Едва оказавшись в ставшем домом поместье, Джоконда, наконец, вздохнула полной грудью. Последние дни прошли в чудовищном напряжении. Поджав губы, она осмотрела два тонких браслета на запястьях и пробормотала нечто недовольное. В спальне было прохладно, впрочем, как и всегда — она никогда не закрывала окон, и потому у них с Гидеоном иногда случались на почве этого мелкие бытовые стычки. Он обожал спать в трусах и без одеяла, когда она, нарядившись в пижаму, спала под теплым пуховым. Джоконда невольно коснулась кольца под рубашкой, принадлежавшей Грейвзу, и вновь сникла. Прошло уже три года с тех пор, как Гидеон погиб, а боль всё не уходила, как и не уходило чувство вины за то, что не попыталась изменить это чудовищное событие. Она отправила Абрахаса в будущее, надеясь, что ему и друзьям удалось благополучно добраться, и, возможно, М.П.Г. прав, этим нарушила временную линию, а сама оказалась еще дальше в прошлом. Нет, Джоконда не привыкала к действительности, что в семидесятых, что здесь она была чужой.
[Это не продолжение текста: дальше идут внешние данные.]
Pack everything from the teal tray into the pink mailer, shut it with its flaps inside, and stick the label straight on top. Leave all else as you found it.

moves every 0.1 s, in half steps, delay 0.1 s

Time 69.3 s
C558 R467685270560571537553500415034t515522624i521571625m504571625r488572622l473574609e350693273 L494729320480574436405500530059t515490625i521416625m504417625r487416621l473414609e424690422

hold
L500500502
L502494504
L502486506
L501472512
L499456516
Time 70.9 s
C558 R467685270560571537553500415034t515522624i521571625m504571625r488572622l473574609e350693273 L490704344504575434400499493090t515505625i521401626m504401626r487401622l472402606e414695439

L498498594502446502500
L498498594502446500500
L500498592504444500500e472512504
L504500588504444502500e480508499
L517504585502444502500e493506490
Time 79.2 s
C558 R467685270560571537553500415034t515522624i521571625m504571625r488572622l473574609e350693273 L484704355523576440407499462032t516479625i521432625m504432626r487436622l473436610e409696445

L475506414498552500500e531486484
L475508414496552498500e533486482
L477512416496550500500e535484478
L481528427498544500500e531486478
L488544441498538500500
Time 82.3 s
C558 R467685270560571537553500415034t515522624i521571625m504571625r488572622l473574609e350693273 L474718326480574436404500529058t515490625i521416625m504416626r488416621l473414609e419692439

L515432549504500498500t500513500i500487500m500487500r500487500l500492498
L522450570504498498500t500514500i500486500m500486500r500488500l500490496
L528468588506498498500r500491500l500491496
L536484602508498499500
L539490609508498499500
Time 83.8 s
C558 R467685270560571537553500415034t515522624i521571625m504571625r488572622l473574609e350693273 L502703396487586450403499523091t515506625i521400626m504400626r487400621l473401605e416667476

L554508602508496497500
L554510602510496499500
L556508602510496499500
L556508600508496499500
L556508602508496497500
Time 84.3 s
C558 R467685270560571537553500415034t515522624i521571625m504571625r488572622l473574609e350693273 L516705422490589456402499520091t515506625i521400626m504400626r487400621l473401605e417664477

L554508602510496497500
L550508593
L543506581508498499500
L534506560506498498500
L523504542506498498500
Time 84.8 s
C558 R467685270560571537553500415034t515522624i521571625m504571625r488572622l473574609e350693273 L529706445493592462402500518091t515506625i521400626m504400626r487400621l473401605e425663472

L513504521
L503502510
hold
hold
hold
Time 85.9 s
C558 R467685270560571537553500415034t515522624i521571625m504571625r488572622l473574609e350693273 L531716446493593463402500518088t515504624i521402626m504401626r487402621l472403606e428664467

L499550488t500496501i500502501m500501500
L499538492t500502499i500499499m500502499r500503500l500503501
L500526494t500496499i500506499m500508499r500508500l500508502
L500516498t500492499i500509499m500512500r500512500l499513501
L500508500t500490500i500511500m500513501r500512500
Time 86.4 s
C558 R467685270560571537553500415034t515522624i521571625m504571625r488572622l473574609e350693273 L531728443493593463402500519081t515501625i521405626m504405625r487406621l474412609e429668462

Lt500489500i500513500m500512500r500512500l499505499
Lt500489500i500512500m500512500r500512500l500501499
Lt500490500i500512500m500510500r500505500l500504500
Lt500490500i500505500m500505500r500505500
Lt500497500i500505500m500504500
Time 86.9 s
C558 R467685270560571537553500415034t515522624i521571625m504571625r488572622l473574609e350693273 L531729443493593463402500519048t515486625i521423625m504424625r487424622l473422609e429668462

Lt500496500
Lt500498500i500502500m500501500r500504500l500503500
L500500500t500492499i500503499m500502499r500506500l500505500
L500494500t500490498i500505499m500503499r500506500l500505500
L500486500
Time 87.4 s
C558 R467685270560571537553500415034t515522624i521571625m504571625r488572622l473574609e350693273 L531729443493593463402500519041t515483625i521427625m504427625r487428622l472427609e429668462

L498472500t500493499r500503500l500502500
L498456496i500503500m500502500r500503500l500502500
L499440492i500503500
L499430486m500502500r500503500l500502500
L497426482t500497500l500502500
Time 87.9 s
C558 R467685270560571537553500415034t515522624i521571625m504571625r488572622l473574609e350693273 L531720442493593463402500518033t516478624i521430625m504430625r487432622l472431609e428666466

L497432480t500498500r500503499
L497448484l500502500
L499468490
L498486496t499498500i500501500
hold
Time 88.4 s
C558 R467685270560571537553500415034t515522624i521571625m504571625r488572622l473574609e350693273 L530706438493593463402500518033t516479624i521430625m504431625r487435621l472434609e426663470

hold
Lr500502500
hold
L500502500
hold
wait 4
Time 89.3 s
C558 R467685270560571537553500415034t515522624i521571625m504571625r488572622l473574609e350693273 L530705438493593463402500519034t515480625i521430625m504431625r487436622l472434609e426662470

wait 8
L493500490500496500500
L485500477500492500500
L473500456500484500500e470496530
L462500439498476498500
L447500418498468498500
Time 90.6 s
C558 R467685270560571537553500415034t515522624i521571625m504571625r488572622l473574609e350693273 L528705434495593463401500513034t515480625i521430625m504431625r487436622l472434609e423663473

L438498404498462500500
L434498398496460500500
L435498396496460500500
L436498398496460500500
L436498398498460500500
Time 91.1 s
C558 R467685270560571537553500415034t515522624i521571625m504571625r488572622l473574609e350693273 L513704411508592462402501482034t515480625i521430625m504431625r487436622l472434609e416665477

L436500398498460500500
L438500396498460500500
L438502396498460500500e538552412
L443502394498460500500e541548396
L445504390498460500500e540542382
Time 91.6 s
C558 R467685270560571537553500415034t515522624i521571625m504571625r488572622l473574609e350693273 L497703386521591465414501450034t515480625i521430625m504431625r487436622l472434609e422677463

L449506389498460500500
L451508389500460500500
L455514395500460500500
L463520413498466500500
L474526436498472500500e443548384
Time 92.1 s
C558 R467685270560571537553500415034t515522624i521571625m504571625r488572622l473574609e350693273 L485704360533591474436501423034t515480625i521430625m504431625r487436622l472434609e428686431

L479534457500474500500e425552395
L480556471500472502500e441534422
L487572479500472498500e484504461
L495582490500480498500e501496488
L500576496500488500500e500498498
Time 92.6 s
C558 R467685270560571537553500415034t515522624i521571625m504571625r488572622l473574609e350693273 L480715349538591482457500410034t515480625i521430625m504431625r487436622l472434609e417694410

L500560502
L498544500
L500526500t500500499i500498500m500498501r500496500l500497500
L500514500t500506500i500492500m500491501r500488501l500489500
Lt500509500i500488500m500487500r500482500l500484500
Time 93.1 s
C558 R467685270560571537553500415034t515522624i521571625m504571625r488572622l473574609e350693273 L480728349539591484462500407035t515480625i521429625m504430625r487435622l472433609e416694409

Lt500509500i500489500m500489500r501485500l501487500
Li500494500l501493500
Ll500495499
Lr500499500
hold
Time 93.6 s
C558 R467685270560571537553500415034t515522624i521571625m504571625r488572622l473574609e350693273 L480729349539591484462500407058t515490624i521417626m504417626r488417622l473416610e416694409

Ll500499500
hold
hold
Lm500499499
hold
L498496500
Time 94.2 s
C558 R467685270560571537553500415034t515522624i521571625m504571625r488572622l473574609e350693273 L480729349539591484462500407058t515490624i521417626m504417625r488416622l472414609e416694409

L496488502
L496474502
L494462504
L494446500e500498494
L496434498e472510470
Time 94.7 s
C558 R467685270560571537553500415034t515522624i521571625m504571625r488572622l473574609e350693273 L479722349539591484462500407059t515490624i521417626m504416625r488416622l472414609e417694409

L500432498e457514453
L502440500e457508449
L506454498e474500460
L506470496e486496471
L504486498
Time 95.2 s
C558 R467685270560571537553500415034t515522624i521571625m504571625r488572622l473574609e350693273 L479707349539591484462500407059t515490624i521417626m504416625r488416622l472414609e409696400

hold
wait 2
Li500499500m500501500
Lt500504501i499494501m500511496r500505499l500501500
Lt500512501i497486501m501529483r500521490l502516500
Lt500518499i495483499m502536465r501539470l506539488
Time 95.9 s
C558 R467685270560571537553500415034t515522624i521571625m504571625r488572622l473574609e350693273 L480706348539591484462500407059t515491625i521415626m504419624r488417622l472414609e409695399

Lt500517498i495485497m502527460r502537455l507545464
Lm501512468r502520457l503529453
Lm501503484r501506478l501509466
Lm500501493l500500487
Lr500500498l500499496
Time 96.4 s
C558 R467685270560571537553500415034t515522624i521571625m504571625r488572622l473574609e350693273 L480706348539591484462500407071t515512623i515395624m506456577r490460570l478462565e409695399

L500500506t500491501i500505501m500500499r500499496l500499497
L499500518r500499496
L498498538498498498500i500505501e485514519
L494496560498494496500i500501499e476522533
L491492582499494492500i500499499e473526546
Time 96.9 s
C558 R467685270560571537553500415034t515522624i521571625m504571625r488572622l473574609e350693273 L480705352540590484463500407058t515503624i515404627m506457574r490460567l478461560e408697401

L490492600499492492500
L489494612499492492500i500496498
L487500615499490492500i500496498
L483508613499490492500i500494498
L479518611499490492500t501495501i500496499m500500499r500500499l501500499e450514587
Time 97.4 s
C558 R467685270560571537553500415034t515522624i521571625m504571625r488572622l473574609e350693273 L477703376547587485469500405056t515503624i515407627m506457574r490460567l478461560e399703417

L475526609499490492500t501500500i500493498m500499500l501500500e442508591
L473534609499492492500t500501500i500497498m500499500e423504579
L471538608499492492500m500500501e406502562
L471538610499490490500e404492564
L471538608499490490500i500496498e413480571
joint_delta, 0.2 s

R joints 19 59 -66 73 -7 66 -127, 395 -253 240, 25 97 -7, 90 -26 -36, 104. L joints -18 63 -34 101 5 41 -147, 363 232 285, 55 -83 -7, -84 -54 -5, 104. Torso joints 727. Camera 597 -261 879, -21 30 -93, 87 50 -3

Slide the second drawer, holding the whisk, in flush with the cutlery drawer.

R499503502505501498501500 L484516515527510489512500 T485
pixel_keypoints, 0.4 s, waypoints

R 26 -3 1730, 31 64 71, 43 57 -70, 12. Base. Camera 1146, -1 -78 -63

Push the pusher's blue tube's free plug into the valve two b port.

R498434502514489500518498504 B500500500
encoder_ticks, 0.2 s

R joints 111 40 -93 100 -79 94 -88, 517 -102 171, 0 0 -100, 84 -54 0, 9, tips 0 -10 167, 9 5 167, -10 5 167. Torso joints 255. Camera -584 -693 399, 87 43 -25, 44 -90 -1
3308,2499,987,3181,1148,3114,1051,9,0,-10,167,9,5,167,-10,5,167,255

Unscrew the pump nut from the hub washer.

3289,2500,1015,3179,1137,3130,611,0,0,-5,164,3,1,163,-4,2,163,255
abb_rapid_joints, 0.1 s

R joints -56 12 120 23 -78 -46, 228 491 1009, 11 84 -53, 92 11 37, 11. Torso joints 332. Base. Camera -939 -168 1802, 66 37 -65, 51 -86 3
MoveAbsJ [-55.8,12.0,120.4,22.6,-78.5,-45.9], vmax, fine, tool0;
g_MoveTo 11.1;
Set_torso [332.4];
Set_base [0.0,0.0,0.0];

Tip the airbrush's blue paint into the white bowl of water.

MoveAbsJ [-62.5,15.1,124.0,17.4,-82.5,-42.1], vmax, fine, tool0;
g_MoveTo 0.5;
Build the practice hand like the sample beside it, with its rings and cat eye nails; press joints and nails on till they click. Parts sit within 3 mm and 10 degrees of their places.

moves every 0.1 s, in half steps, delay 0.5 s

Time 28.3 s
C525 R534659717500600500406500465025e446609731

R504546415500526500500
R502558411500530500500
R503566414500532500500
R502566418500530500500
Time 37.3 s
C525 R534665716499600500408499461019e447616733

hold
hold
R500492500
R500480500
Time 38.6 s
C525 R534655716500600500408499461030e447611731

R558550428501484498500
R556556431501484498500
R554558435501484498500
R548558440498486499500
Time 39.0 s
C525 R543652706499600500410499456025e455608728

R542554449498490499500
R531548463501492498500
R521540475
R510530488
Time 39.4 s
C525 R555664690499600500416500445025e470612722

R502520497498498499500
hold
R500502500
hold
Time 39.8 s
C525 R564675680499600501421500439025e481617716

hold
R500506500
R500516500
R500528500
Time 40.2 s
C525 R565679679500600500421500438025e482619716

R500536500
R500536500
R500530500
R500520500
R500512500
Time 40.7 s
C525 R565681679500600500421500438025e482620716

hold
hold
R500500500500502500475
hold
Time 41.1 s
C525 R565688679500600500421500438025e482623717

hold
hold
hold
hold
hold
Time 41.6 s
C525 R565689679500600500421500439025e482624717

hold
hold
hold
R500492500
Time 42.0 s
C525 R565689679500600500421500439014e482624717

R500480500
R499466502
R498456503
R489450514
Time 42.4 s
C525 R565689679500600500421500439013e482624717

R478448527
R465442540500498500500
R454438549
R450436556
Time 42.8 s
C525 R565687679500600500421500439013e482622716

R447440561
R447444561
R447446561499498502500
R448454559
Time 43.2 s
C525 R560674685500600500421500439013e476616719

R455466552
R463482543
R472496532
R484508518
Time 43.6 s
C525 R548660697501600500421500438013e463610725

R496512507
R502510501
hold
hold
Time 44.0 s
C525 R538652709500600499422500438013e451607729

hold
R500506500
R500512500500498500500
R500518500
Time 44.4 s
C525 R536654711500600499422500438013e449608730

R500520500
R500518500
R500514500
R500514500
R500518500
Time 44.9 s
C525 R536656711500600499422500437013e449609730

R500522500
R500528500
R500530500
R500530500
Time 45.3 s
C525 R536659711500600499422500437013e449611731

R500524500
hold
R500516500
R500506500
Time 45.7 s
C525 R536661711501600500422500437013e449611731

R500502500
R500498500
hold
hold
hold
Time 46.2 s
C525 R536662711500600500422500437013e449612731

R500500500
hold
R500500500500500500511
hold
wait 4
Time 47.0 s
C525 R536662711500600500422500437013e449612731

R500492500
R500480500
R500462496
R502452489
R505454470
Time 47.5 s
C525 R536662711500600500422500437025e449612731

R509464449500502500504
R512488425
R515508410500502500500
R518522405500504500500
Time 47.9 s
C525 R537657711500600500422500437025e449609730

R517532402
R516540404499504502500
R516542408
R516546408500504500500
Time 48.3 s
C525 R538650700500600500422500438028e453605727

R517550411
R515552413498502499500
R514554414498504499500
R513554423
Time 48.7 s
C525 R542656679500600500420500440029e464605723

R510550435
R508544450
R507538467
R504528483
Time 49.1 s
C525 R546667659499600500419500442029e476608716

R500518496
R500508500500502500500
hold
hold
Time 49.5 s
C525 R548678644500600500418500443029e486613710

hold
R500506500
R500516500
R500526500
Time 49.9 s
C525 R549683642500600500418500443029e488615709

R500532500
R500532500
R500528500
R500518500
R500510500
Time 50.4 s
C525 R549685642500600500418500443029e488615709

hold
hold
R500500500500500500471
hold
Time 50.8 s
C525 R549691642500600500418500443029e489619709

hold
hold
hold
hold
Она хотела домой к Авроре и дряхлой Арабелле. Ее связь с матерью стала сильнее из-за пережитого во время Первой магической войны и из-за того, какая страшная правда открылась в последнем воспоминании совы. Джоконда сожалела, что Грейвз увидел столько личного в ее воспоминаниях, ей претило ощущать себя плодом насилия, ох, бедная ее матушка, за что на ее долю выпало столько страданий? Джоконда больше не задавалась вопросом, почему иногда в глазах Авроры проскакивал этот странный огонек — отголосок ужаса, пережитого ею. Дочь выросла точной копией своего отца, и это несомненно вызывало у нее приступы воспоминаний. Любил ли Том Риддл ее мать? Она не знала: все, кроме последнего, воспоминания в сове были такими светлыми, такими мимолетными и милыми, и открывалась сова только когда сердцем владело это светлое чувство любви. Но этот ужас… Как он мог поместить его в сову? Неужели Волдеморт и это воспоминание считал светлым? Насколько надо быть психически больным, чтобы так думать? Сова осталась горьким напоминанием о родителях, и с тех пор, как Джоконда переместилась в двадцатые, она больше не касалась ее, а потом и вовсе развеяла ее чары, желая удалить эти воспоминания из своей памяти.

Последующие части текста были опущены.